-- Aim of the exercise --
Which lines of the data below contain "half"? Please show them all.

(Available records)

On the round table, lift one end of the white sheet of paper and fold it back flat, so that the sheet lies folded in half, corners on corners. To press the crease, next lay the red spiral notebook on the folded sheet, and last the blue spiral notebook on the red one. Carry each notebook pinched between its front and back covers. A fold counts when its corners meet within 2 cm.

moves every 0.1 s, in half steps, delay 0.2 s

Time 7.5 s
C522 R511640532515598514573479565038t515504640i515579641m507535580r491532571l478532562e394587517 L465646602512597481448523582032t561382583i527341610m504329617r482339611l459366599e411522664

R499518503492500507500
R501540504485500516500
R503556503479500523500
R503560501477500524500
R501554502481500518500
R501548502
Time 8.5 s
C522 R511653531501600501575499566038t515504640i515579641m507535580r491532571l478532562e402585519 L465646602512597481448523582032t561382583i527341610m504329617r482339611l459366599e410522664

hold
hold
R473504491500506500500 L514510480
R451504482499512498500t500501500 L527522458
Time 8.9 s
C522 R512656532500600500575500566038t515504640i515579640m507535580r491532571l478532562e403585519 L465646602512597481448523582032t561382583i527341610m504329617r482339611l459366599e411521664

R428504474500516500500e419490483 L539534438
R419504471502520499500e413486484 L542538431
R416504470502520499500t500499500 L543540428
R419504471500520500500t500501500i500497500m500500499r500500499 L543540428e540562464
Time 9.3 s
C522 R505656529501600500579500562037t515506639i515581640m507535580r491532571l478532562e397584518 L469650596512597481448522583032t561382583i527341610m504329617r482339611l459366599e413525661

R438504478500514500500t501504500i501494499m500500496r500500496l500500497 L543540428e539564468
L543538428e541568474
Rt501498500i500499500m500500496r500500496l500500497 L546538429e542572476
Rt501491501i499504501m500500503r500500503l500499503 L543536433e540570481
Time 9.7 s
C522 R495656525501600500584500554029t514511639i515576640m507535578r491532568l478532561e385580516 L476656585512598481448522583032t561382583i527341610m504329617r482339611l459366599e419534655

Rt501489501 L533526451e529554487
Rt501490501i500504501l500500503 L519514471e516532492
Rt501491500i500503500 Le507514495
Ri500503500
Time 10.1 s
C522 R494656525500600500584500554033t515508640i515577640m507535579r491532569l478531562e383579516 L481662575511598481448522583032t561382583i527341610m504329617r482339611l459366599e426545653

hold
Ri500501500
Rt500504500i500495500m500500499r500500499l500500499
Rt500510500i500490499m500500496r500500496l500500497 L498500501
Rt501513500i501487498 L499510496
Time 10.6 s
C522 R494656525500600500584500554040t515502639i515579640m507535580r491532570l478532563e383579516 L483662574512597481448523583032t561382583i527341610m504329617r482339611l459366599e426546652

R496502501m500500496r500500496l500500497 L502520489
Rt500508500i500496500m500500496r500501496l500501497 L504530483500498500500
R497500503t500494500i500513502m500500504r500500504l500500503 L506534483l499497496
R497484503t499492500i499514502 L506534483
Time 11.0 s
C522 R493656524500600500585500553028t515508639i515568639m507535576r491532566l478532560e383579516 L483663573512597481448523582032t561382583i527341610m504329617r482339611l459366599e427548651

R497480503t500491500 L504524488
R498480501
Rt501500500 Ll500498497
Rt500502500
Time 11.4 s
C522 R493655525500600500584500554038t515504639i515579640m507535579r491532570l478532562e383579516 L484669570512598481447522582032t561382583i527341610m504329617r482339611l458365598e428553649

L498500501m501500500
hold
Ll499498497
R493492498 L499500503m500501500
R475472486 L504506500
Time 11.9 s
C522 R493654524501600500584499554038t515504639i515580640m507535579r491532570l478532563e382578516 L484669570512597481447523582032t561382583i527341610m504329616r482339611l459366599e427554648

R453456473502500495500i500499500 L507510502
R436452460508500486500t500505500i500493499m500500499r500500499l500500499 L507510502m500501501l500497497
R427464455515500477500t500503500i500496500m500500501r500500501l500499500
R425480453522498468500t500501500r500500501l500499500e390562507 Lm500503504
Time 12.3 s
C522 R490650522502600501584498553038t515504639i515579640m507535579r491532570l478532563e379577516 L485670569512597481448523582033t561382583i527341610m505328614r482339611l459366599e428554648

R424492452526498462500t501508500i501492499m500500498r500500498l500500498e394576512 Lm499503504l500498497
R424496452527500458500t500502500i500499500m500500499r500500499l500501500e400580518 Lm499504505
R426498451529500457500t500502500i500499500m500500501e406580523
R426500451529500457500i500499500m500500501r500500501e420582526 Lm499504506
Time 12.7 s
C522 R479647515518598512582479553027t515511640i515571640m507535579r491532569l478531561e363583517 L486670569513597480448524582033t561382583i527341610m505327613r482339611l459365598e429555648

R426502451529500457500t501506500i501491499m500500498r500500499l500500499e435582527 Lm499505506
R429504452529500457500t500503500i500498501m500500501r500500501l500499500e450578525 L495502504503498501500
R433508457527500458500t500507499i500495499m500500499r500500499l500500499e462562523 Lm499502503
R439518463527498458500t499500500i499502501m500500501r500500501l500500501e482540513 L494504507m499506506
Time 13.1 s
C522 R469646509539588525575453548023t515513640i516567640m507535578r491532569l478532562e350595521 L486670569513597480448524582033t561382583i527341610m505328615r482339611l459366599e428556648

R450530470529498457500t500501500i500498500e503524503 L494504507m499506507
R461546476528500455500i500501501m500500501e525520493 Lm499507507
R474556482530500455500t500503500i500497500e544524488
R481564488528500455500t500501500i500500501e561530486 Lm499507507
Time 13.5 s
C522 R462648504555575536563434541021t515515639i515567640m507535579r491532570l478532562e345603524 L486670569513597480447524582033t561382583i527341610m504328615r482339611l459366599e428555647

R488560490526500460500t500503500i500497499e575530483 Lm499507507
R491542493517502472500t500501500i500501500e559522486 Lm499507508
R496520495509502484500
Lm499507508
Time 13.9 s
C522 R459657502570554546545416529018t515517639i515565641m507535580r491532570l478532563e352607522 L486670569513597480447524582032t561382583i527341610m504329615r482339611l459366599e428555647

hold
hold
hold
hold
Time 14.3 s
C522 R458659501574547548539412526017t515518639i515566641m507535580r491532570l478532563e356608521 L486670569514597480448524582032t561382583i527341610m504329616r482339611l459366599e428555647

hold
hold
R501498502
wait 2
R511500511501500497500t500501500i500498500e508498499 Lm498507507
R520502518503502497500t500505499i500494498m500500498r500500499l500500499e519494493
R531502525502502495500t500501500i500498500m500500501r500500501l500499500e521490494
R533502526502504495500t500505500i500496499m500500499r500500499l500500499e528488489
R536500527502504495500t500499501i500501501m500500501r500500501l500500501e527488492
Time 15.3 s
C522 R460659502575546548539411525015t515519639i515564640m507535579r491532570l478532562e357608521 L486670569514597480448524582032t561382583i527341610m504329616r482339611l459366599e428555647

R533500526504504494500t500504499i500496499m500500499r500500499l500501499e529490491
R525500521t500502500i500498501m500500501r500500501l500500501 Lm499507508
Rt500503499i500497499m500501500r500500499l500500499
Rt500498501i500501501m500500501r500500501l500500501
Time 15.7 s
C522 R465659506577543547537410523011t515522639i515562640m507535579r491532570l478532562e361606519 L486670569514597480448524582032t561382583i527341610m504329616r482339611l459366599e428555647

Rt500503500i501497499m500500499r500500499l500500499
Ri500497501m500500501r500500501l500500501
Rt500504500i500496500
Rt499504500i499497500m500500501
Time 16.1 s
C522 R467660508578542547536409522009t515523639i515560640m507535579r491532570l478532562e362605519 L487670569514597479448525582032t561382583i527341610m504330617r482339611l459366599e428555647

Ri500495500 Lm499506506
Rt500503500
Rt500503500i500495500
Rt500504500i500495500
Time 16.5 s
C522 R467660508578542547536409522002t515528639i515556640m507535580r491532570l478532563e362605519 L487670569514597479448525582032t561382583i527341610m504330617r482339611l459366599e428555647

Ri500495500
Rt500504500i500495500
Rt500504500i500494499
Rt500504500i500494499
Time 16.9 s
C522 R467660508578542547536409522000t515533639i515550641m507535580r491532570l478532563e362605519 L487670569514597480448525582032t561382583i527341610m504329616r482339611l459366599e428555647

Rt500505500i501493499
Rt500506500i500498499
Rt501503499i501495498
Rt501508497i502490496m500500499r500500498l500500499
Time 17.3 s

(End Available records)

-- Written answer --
On the round table, lift one end of the white sheet of paper and fold it back flat, so that the sheet lies folded in half, corners on corners. To press the crease, next lay the red spiral notebook on the folded sheet, and last the blue spiral notebook on the red one. Carry each notebook pinched between its front and back covers. A fold counts when its corners meet within 2 cm.
moves every 0.1 s, in half steps, delay 0.2 s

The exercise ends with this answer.